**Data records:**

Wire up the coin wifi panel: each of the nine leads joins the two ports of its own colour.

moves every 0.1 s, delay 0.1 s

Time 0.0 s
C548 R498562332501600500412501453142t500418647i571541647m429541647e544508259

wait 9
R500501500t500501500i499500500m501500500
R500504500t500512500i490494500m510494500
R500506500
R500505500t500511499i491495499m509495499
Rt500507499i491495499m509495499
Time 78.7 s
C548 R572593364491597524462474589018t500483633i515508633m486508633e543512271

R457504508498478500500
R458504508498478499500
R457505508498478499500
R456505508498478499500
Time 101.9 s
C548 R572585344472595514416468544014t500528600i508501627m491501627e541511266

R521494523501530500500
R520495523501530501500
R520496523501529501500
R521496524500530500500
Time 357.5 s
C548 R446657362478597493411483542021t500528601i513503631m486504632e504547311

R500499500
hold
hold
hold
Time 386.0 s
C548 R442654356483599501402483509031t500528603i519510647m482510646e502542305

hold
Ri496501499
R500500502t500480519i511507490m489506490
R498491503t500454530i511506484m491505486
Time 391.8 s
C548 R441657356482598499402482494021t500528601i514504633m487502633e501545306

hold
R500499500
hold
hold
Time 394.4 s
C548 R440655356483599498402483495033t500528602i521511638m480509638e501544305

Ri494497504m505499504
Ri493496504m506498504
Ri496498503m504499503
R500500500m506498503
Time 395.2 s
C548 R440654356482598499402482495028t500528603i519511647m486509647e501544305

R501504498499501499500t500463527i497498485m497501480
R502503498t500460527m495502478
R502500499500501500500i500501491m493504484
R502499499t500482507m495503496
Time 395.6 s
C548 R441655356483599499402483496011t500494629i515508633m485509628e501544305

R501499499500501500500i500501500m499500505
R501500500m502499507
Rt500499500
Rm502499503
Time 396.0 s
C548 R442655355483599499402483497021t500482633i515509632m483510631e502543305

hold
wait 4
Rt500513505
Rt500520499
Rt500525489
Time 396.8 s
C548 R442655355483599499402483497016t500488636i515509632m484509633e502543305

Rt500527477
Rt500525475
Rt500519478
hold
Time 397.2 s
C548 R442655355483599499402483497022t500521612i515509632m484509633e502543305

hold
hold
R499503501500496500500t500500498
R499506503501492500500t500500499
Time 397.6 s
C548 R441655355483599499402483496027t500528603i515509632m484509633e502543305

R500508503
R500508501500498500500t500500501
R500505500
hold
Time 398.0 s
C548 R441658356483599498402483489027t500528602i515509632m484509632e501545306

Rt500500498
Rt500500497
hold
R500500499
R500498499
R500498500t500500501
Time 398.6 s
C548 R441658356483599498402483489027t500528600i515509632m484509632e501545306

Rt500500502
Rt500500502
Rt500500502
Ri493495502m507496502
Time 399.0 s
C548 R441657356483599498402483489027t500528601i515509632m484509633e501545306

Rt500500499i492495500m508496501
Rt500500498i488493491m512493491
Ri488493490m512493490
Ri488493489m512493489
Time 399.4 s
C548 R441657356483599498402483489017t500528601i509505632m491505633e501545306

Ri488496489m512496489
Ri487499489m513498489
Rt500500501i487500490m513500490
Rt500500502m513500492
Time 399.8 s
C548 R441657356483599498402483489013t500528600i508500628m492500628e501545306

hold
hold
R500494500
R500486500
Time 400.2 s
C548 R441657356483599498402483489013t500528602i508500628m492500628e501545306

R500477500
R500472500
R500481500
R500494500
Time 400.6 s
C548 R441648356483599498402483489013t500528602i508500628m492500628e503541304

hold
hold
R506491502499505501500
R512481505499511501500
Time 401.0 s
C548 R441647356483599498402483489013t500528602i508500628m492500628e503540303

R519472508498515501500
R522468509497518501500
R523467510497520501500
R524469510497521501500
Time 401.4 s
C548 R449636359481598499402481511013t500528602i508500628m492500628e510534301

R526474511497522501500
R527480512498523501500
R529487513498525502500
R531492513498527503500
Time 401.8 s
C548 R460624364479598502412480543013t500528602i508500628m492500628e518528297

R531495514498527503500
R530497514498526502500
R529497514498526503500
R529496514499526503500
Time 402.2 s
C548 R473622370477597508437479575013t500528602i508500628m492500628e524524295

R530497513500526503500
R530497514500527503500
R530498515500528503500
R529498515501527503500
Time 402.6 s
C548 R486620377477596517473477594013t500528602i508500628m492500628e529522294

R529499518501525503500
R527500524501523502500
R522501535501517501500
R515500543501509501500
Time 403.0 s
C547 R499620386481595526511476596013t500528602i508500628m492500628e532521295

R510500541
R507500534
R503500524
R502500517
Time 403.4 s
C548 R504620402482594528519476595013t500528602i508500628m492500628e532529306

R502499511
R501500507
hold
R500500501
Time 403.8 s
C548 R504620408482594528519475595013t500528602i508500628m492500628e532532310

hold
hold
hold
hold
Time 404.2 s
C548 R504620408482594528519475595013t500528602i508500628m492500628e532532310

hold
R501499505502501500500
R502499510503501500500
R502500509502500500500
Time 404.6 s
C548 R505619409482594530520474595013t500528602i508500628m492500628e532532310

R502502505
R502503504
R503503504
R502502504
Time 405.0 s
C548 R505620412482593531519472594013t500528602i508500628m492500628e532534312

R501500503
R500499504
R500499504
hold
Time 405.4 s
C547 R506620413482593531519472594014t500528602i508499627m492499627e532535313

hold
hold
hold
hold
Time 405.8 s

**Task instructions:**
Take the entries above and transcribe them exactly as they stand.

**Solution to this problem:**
Wire up the coin wifi panel: each of the nine leads joins the two ports of its own colour.

moves every 0.1 s, delay 0.1 s

Time 0.0 s
C548 R498562332501600500412501453142t500418647i571541647m429541647e544508259

wait 9
R500501500t500501500i499500500m501500500
R500504500t500512500i490494500m510494500
R500506500
R500505500t500511499i491495499m509495499
Rt500507499i491495499m509495499
Time 78.7 s
C548 R572593364491597524462474589018t500483633i515508633m486508633e543512271

R457504508498478500500
R458504508498478499500
R457505508498478499500
R456505508498478499500
Time 101.9 s
C548 R572585344472595514416468544014t500528600i508501627m491501627e541511266

R521494523501530500500
R520495523501530501500
R520496523501529501500
R521496524500530500500
Time 357.5 s
C548 R446657362478597493411483542021t500528601i513503631m486504632e504547311

R500499500
hold
hold
hold
Time 386.0 s
C548 R442654356483599501402483509031t500528603i519510647m482510646e502542305

hold
Ri496501499
R500500502t500480519i511507490m489506490
R498491503t500454530i511506484m491505486
Time 391.8 s
C548 R441657356482598499402482494021t500528601i514504633m487502633e501545306

hold
R500499500
hold
hold
Time 394.4 s
C548 R440655356483599498402483495033t500528602i521511638m480509638e501544305

Ri494497504m505499504
Ri493496504m506498504
Ri496498503m504499503
R500500500m506498503
Time 395.2 s
C548 R440654356482598499402482495028t500528603i519511647m486509647e501544305

R501504498499501499500t500463527i497498485m497501480
R502503498t500460527m495502478
R502500499500501500500i500501491m493504484
R502499499t500482507m495503496
Time 395.6 s
C548 R441655356483599499402483496011t500494629i515508633m485509628e501544305

R501499499500501500500i500501500m499500505
R501500500m502499507
Rt500499500
Rm502499503
Time 396.0 s
C548 R442655355483599499402483497021t500482633i515509632m483510631e502543305

hold
wait 4
Rt500513505
Rt500520499
Rt500525489
Time 396.8 s
C548 R442655355483599499402483497016t500488636i515509632m484509633e502543305

Rt500527477
Rt500525475
Rt500519478
hold
Time 397.2 s
C548 R442655355483599499402483497022t500521612i515509632m484509633e502543305

hold
hold
R499503501500496500500t500500498
R499506503501492500500t500500499
Time 397.6 s
C548 R441655355483599499402483496027t500528603i515509632m484509633e502543305

R500508503
R500508501500498500500t500500501
R500505500
hold
Time 398.0 s
C548 R441658356483599498402483489027t500528602i515509632m484509632e501545306

Rt500500498
Rt500500497
hold
R500500499
R500498499
R500498500t500500501
Time 398.6 s
C548 R441658356483599498402483489027t500528600i515509632m484509632e501545306

Rt500500502
Rt500500502
Rt500500502
Ri493495502m507496502
Time 399.0 s
C548 R441657356483599498402483489027t500528601i515509632m484509633e501545306

Rt500500499i492495500m508496501
Rt500500498i488493491m512493491
Ri488493490m512493490
Ri488493489m512493489
Time 399.4 s
C548 R441657356483599498402483489017t500528601i509505632m491505633e501545306

Ri488496489m512496489
Ri487499489m513498489
Rt500500501i487500490m513500490
Rt500500502m513500492
Time 399.8 s
C548 R441657356483599498402483489013t500528600i508500628m492500628e501545306

hold
hold
R500494500
R500486500
Time 400.2 s
C548 R441657356483599498402483489013t500528602i508500628m492500628e501545306

R500477500
R500472500
R500481500
R500494500
Time 400.6 s
C548 R441648356483599498402483489013t500528602i508500628m492500628e503541304

hold
hold
R506491502499505501500
R512481505499511501500
Time 401.0 s
C548 R441647356483599498402483489013t500528602i508500628m492500628e503540303

R519472508498515501500
R522468509497518501500
R523467510497520501500
R524469510497521501500
Time 401.4 s
C548 R449636359481598499402481511013t500528602i508500628m492500628e510534301

R526474511497522501500
R527480512498523501500
R529487513498525502500
R531492513498527503500
Time 401.8 s
C548 R460624364479598502412480543013t500528602i508500628m492500628e518528297

R531495514498527503500
R530497514498526502500
R529497514498526503500
R529496514499526503500
Time 402.2 s
C548 R473622370477597508437479575013t500528602i508500628m492500628e524524295

R530497513500526503500
R530497514500527503500
R530498515500528503500
R529498515501527503500
Time 402.6 s
C548 R486620377477596517473477594013t500528602i508500628m492500628e529522294

R529499518501525503500
R527500524501523502500
R522501535501517501500
R515500543501509501500
Time 403.0 s
C547 R499620386481595526511476596013t500528602i508500628m492500628e532521295

R510500541
R507500534
R503500524
R502500517
Time 403.4 s
C548 R504620402482594528519476595013t500528602i508500628m492500628e532529306

R502499511
R501500507
hold
R500500501
Time 403.8 s
C548 R504620408482594528519475595013t500528602i508500628m492500628e532532310

hold
hold
hold
hold
Time 404.2 s
C548 R504620408482594528519475595013t500528602i508500628m492500628e532532310

hold
R501499505502501500500
R502499510503501500500
R502500509502500500500
Time 404.6 s
C548 R505619409482594530520474595013t500528602i508500628m492500628e532532310

R502502505
R502503504
R503503504
R502502504
Time 405.0 s
C548 R505620412482593531519472594013t500528602i508500628m492500628e532534312

R501500503
R500499504
R500499504
hold
Time 405.4 s
C547 R506620413482593531519472594014t500528602i508499627m492499627e532535313

hold
hold
hold
hold
Time 405.8 s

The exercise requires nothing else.